Dr Aubrey de Grey of Cambridge University’s genetics department, organiser of the International Association of Biomedical Gerontology, said: “Researchers have already succeeded in dramatically prolonging the lives of some animal species, including mammals, and there is every reason to think the same can eventually be done for humans.”

Under the rules of the new contest, scientific teams from around the world will compete to make laboratory mice live longer. De Grey has named it the Methuselah Mouse contest after the biblical character who lived for 969 years.

Earlier this year research published by Professor Andrzej Bartke of Southern Illinois school of medicine described how he had kept a mouse alive for almost five years — the equivalent of a human living for about 200 years.

Bartke altered a gene controlling the animal’s response to growth hormone, which meant it had reduced levels of insulin and glucose in its blood. The change apparently protected its DNA from age-related decay.

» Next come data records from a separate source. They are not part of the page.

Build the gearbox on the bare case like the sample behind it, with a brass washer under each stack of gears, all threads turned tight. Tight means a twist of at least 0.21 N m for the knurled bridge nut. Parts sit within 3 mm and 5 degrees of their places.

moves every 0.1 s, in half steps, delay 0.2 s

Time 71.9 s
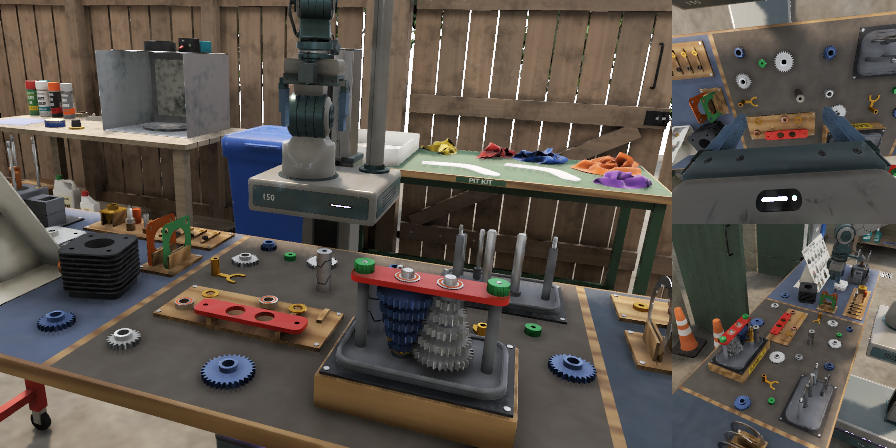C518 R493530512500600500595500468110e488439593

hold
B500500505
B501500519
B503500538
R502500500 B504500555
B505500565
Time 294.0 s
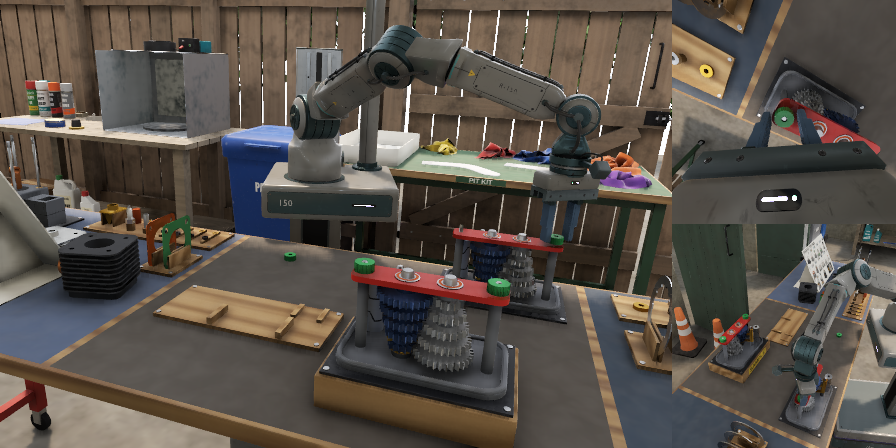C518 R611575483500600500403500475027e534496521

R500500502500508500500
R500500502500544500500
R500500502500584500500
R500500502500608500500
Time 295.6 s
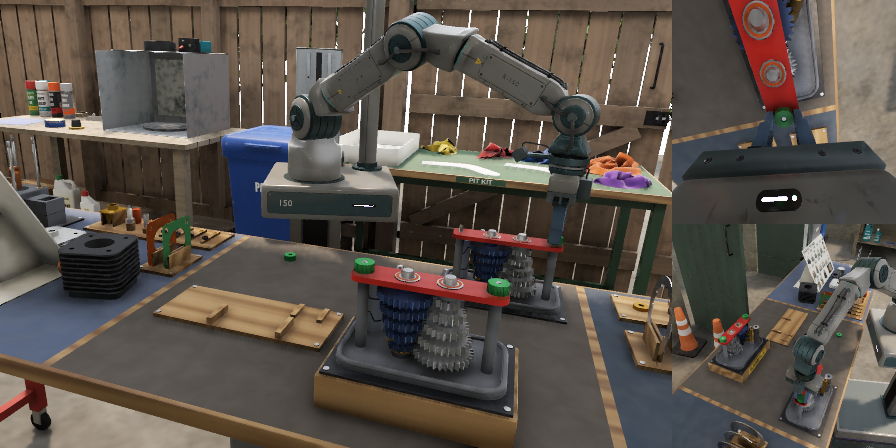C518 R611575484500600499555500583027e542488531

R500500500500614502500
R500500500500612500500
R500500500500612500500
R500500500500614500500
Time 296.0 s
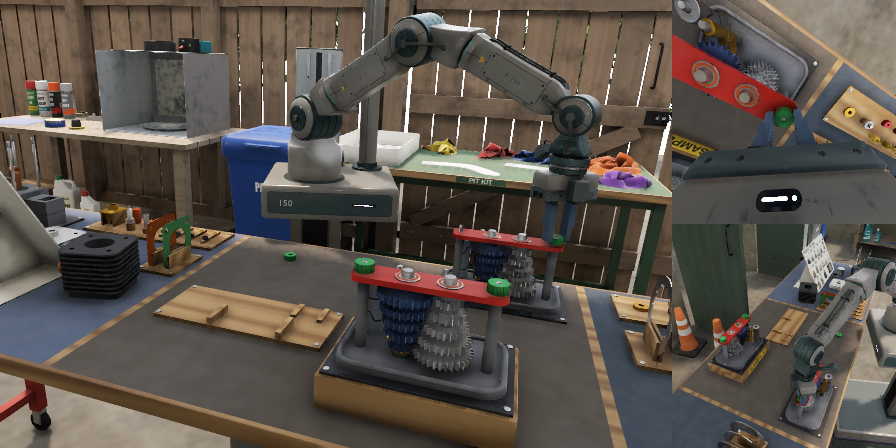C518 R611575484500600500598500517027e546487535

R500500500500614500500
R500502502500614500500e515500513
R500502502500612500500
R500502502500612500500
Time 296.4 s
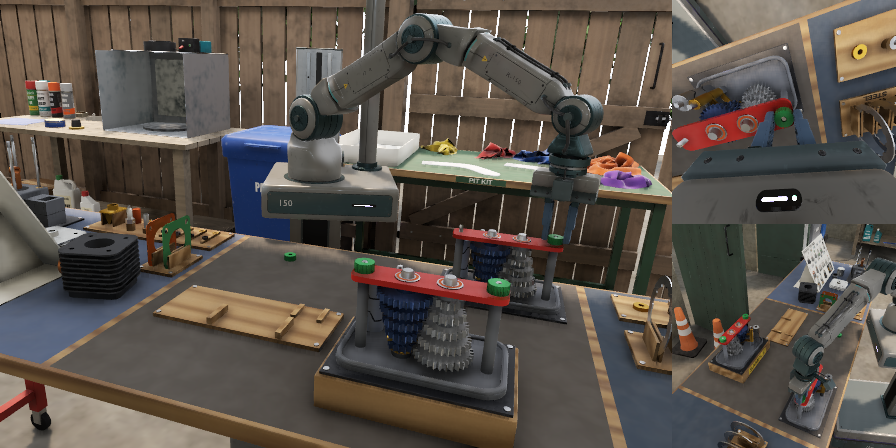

Cash prizes in the form of research funding will be awarded periodically to successful contestants. Researchers will have to keep their mice alive for only five years at first, but the eventual aim is to increase that to nine years or more — equivalent to a human living for nearly 400 years.

David Gobel, the businessman working with de Grey on the contest, said they had already secured backing worth tens of thousands of pounds and were attracting keen interest from pharmaceutical companies and other big corporate backers.

“Some of the world’s best researchers into ageing have signed up because they believe this is now scientifically possible,” he said.

Among those who have expressed a strong interest in the competition is Tom Kirkwood, professor of medicine at Newcastle University, where he heads one of Britain’s leading research groups into ageing. He believes it is a consequence of accumulated damage sustained by cells and that longevity is linked to a person’s ability to repair such damage.

In his 2001 Reith lectures he said humanity was “on the threshold of deep discoveries” about its ageing. “Everything we have learned about the science of ageing suggests there is no fountain of youth, but equally there is no limit. We can keep pushing back the boundaries of good-quality life,” he said.

Other research expected to emerge at the Cambridge conference suggests he is right.

Dr Ruth Itzhaki of Manchester University’s molecular neurobiology laboratory will describe new work that links Alzheimer’s disease with a virus — raising the possibility of a vaccine to protect against the dementia that afflicts a fifth of ageing adults.

Professor Roger Nitsch of Zurich University’s psychiatric research centre will talk about successful human trials in which people who had already got Alzheimer’s were given immunisations that sharply slowed its advance.

Other research will describe new drugs that can reverse the way bones “decalcify” and so lose their strength and shape in older people. Such drugs could put an end to hip fractures, which indirectly kill thousands of elderly people each year.

However, such successes also bring new challenges — especially over how the world will meet the needs of a population that is growing much older and larger.

Francis Fernandes, head of research at actuaries Lane Clark & Peacock, said that with a quarter of 60-year-olds expected to survive to their nineties, pensions were becoming ever-more costly. He warned that eventually society would have to impose limits. “Society might dictate that life has to finish at a certain age regardless of health — or that fertility must be strictly regulated,” he said.